I understand based on #5544 that the previous mecab parser was replaced by SudaciPy in order to be consistent with the training data that the models are built on. It's not clear to me, however, that this was a good design choice for three reasons:

Korean requires a fork of mecab called mecab-ko. It's a bit inconsistent for the Korean language support to require this heavy-weight dependency that was originally intended for Japanese, when the Japanese code no longer uses it.

Are there any other good options for Korean? How popular is mecab for Korean?

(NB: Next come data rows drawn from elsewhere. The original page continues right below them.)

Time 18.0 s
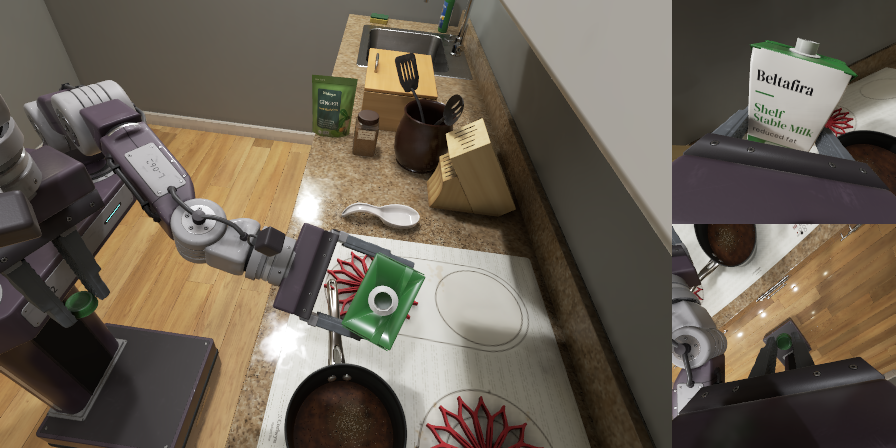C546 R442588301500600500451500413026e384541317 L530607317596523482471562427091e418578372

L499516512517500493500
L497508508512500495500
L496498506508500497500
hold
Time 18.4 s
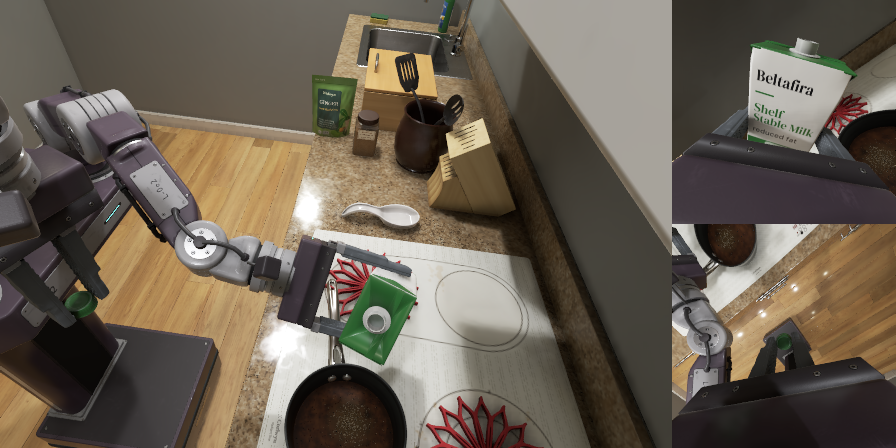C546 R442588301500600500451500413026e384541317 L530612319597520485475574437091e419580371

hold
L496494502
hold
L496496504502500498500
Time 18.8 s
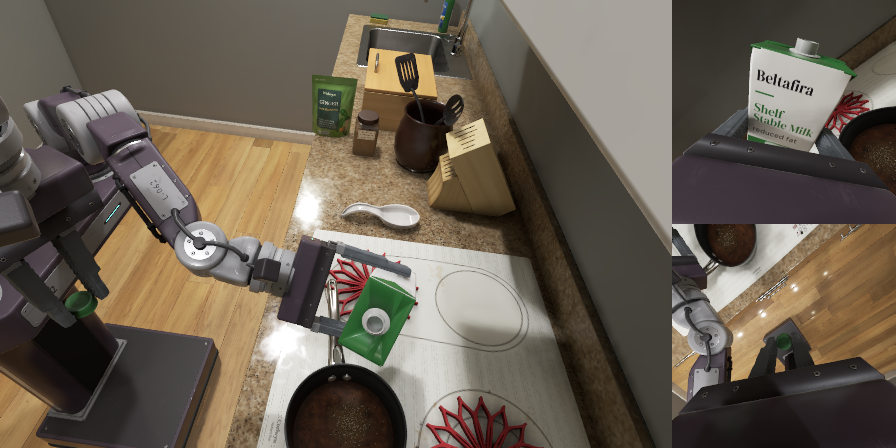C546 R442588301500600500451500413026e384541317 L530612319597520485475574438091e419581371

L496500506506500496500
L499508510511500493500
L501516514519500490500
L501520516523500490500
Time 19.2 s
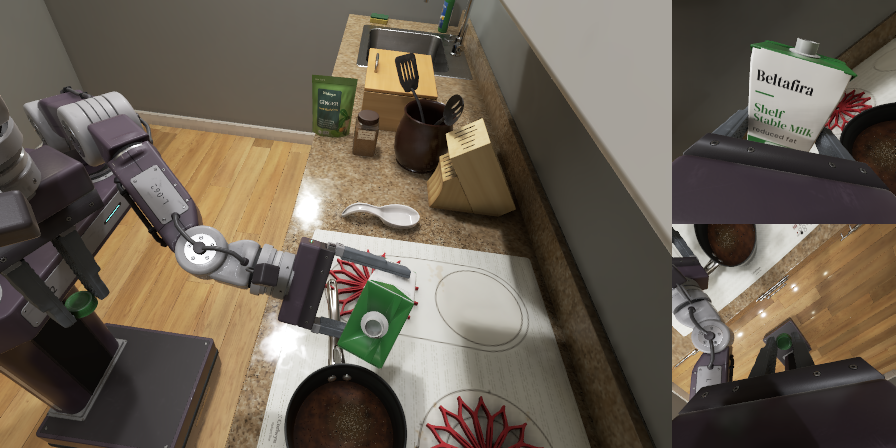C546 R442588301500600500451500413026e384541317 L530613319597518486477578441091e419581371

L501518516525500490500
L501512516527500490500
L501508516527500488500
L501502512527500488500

My main problem with mecab is that it is difficult to install and configure and as it gets more out-of-date this isn't going to improve. For Japanese anyway, getting the correct versions compiled and installed used to be pretty tricky. This improved with fugashi, but sudachipy is still much easier for typical users. (Although maybe not a huge burden if dealing with mecab is always part of any day-to-day NLP work for these languages whether you're using spacy or not.)

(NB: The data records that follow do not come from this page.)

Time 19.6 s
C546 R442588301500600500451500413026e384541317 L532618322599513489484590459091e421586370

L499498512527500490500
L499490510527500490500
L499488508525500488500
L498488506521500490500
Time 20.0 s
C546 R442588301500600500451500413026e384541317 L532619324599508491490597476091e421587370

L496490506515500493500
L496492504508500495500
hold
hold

I also found it hard to configure so that both Korean and Japanese run at the same time. Since the github CI skips the tests involving additional language-specific libraries, I try to run as many of those tests locally as I can when I run the whole test suite, and the only way I found to get both to run at the same time was to hack system-specific environment variable settings into the language initialization to select the right dictionary for each.

The SudaciPy library is significantly slower than the mecab library. According to these tests, it's slower by a factor of about 100x. In my tests, the Japanese tokenizer is by far the slowest tokenizer of any language in spacy, is the current bottleneck in my own work.

Which versions of spacy and sudachipy are you using? I think sudachipy has improved a lot in speed since those benchmarks were run. In my local tests, the sudachipy Japanese tokenizer is about half as fast as the rule-based English tokenizer (90K vs. 150K words/s). Since it's also tagging and lemmatizing, I think the overall pipeline speed for the provided core models (tagger, parser, ner) is similar for both. The fugashi tokenizer in v2.2.4 is about twice as fast as sudachipy, so sudachipy is slower, but definitely nothing like a factor of 100x.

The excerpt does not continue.